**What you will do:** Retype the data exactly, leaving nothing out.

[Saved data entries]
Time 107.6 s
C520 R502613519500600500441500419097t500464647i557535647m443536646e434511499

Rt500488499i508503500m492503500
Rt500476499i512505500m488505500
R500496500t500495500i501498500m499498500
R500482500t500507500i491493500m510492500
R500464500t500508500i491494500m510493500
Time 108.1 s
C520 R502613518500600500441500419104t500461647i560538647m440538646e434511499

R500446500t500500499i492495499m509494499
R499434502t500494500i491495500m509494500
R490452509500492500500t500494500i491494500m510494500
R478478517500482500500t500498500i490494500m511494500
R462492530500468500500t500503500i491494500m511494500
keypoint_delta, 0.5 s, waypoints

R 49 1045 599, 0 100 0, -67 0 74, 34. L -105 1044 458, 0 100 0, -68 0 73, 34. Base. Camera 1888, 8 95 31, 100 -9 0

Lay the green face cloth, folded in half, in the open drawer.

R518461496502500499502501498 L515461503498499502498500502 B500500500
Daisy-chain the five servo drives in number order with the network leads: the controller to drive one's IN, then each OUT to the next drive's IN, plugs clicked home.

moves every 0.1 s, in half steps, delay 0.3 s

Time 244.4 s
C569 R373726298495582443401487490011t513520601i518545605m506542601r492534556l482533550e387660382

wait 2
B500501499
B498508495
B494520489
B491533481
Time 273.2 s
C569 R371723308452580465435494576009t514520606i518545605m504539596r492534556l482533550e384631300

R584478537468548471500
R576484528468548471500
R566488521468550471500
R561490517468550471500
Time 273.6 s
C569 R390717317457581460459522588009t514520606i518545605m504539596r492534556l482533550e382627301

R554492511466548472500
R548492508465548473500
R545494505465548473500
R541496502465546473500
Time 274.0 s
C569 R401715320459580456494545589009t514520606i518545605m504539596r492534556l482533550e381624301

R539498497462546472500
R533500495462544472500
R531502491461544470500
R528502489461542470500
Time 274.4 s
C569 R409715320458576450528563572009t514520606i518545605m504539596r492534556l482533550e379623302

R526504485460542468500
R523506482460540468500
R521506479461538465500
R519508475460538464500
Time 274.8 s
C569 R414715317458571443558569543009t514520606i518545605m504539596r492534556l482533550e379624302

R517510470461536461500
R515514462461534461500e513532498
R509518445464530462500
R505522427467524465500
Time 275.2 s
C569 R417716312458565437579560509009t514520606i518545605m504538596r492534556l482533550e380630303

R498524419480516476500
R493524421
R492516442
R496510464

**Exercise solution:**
Time 107.6 s
C520 R502613519500600500441500419097t500464647i557535647m443536646e434511499

Rt500488499i508503500m492503500
Rt500476499i512505500m488505500
R500496500t500495500i501498500m499498500
R500482500t500507500i491493500m510492500
R500464500t500508500i491494500m510493500
Time 108.1 s
C520 R502613518500600500441500419104t500461647i560538647m440538646e434511499

R500446500t500500499i492495499m509494499
R499434502t500494500i491495500m509494500
R490452509500492500500t500494500i491494500m510494500
R478478517500482500500t500498500i490494500m511494500
R462492530500468500500t500503500i491494500m511494500
keypoint_delta, 0.5 s, waypoints

R 49 1045 599, 0 100 0, -67 0 74, 34. L -105 1044 458, 0 100 0, -68 0 73, 34. Base. Camera 1888, 8 95 31, 100 -9 0

Lay the green face cloth, folded in half, in the open drawer.

R518461496502500499502501498 L515461503498499502498500502 B500500500
Daisy-chain the five servo drives in number order with the network leads: the controller to drive one's IN, then each OUT to the next drive's IN, plugs clicked home.

moves every 0.1 s, in half steps, delay 0.3 s

Time 244.4 s
C569 R373726298495582443401487490011t513520601i518545605m506542601r492534556l482533550e387660382

wait 2
B500501499
B498508495
B494520489
B491533481
Time 273.2 s
C569 R371723308452580465435494576009t514520606i518545605m504539596r492534556l482533550e384631300

R584478537468548471500
R576484528468548471500
R566488521468550471500
R561490517468550471500
Time 273.6 s
C569 R390717317457581460459522588009t514520606i518545605m504539596r492534556l482533550e382627301

R554492511466548472500
R548492508465548473500
R545494505465548473500
R541496502465546473500
Time 274.0 s
C569 R401715320459580456494545589009t514520606i518545605m504539596r492534556l482533550e381624301

R539498497462546472500
R533500495462544472500
R531502491461544470500
R528502489461542470500
Time 274.4 s
C569 R409715320458576450528563572009t514520606i518545605m504539596r492534556l482533550e379623302

R526504485460542468500
R523506482460540468500
R521506479461538465500
R519508475460538464500
Time 274.8 s
C569 R414715317458571443558569543009t514520606i518545605m504539596r492534556l482533550e379624302

R517510470461536461500
R515514462461534461500e513532498
R509518445464530462500
R505522427467524465500
Time 275.2 s
C569 R417716312458565437579560509009t514520606i518545605m504538596r492534556l482533550e380630303

R498524419480516476500
R493524421
R492516442
R496510464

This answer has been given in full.